Calamusa and ALLIEDFLEX are enthusiastic participants in the Global Pouch Forum, a conference devoted to stand-up pouches. It was established in 1996, held its first event the following year, and is now in its twenty-sixth year in North America. Calamusa regards it as a great success as it provides an annual venue to introduce pouches to hundreds of people and drum up new business, as well as to introduce new products and applications to the format. The 2023 Global Pouch Forum was held in June in Rosemont, Illinois.

ALLIEDFLEX has positioned itself on the cutting edge of packaging technology since its inception, but it is not always so easy to put forth newer solutions to potential clients. A reluctance toward change is what Calamusa sees as one of the biggest ongoing challenges in the packaging industry, as multinational companies have often been dealing with the same packaging methods for centuries and are not convinced by newer techniques.

He believes that younger demographics, especially those familiar with stand-up pouch technology, are more likely to adopt it. Packaging as a whole is growing, and Calamusa feels that its evolution will continue, especially if bigger companies continue to accept the transition toward flexible packaging.

The flexible package is part of both the ALLIEDFLEX product approach and the newer wave of packaging solutions but, in recent years, Calamusa observes that plastic—the primary material that enables flexible packaging like the stand-up pouch and others—has been attacked on many fronts. He feels these attacks are not warranted, as the flexible package is ultimately more environmentally beneficial than other materials like cans, bottles, and jars, which take a tremendous amount of energy and shipping to produce, the infrastructure for which needs to be warehoused and stored as well.

“Even though cans, bottles, and jars are theoretically recyclable, we are only recycling about forty to fifty percent on average,” Calamusa says. He estimates that flexible pouch packaging ships in a single truckload what other containers achieve in twenty-five, meaning flexible pouch packaging reduces energy and pollution as well as packaging costs.

Calamusa advocates for plastic as “a miracle product,” as it is low-cost, efficient, has the greatest longevity and barrier properties, is lightweight, and is the basis of many modern, more efficient products. While he admits that much of plastic ends up in landfills, he stresses that alternatives to it are not nearly as green as purported by some and wishes for the packaging industry to not completely abandon plastic so as not to miss out on the overall benefits that flexible packaging offers the industry.

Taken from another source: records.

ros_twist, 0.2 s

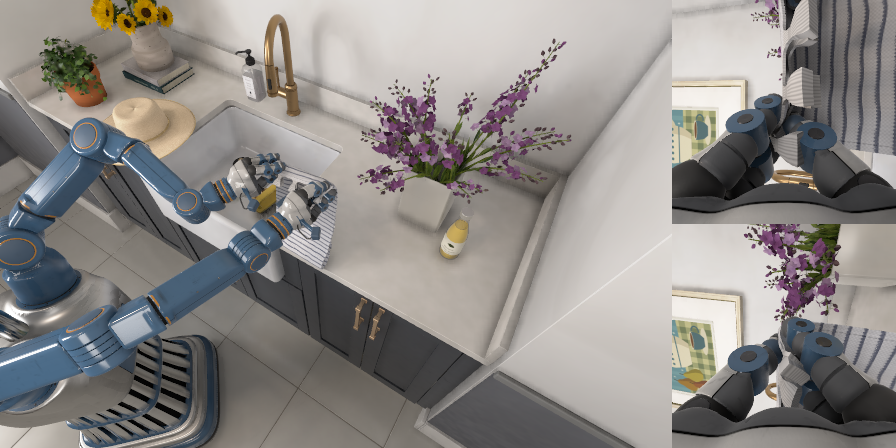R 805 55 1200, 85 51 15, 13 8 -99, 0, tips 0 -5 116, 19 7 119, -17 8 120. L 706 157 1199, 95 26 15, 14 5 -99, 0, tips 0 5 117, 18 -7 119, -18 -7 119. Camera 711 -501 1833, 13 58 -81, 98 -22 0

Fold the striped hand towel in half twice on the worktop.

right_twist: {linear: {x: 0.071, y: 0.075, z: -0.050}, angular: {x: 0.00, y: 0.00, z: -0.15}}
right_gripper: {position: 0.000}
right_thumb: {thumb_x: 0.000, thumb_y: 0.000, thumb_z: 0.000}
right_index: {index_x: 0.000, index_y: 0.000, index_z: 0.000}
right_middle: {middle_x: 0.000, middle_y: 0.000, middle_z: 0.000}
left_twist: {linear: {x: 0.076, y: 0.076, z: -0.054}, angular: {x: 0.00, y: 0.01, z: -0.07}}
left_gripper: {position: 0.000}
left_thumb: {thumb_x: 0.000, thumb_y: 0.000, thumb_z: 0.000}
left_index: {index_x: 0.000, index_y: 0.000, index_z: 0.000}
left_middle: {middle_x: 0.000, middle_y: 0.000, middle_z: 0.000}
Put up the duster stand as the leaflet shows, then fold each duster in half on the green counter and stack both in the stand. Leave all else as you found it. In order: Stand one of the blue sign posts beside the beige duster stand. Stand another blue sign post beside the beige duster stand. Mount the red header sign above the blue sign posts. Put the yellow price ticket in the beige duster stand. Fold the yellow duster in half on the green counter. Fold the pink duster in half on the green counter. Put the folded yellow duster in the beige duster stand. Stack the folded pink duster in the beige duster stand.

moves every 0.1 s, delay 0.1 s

As far as he is concerned, ALLIEDFLEX will continue to keep itself busy and public-facing in the future. The business typically participates in packaging shows and exhibitions to share its machines, as well as educational forums and conferences, consulting opportunities, and presentations to advocate for and promote flexible packaging technology.

To help broaden its scope within flexible packaging and draw on the expertise of those in its field, the company is a general member of The Association for Packaging and Processing Technologies, formerly the Packaging Machine Manufacturers Institute, a collective of around 45,000 members, and it will also look to do more work in the future with the Flexible Packaging Association as it aims to deepen its work within its home territory of flexible packaging.

“It’s very important for us to work with the material side of the business and collaborate with our partners and keep the momentum moving forward,” says Calamusa. The demand for packaging is only continuing to grow, so companies like ALLIEDFLEX may soon see a boost, especially as it pertains to new, innovative methods of making sure products get to where they are going safely.